What will happen if a shockwave has an angle less than that of the Mach cone?

In this picture, the black line represents the Mach cone. The orange line represents the shockwave angle that would be if it wasn't for the Mach cone making it be the same angle as the Mach cone itself. The yellow line is what this question is about.

So the shockwave can never be in front of the black line (like the orange one is). That's already established, here is an answer that explains it very well.

On a normal occasion, the shockwave would never be at the angle of the yellow line. Best stated from the answer linked above

The shock wave is therefore more "vertical" than the Mach cone

and that is always the case.


So now say that there is a shockwave at the angle of the black line and somehow it got bent past the angle of the Mach cone, just like the yellow line.

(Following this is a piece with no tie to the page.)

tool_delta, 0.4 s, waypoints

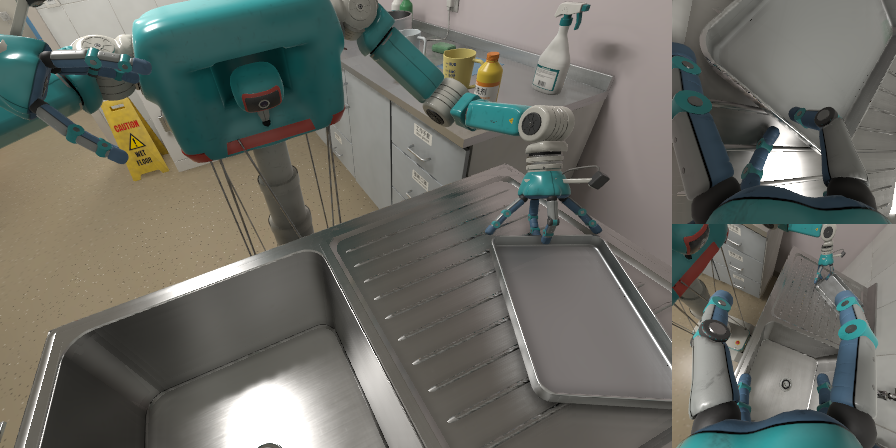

enter image description here

Picture of shockwave bending like linked answer above talks about.

If it bent the other way, I would understand how it would stay at the same angle as the Mach cone. But in this case, I don't see anything forcing the shock to be at the same angle as the Mach cone. To summarize, it makes sense why the shock wouldn't be at the angle of the orange line, but I don't see anything stopping it from being at the angle of the yellow line.


By "Certain Circumstances" I meant when the low pressure behind the object will bend the shockwave.

If I can improve this question in any way, please leave a comment. On that note, if the downvote was because this answer to my other question is too similar, I would understand but I don’t think it answers this specific question.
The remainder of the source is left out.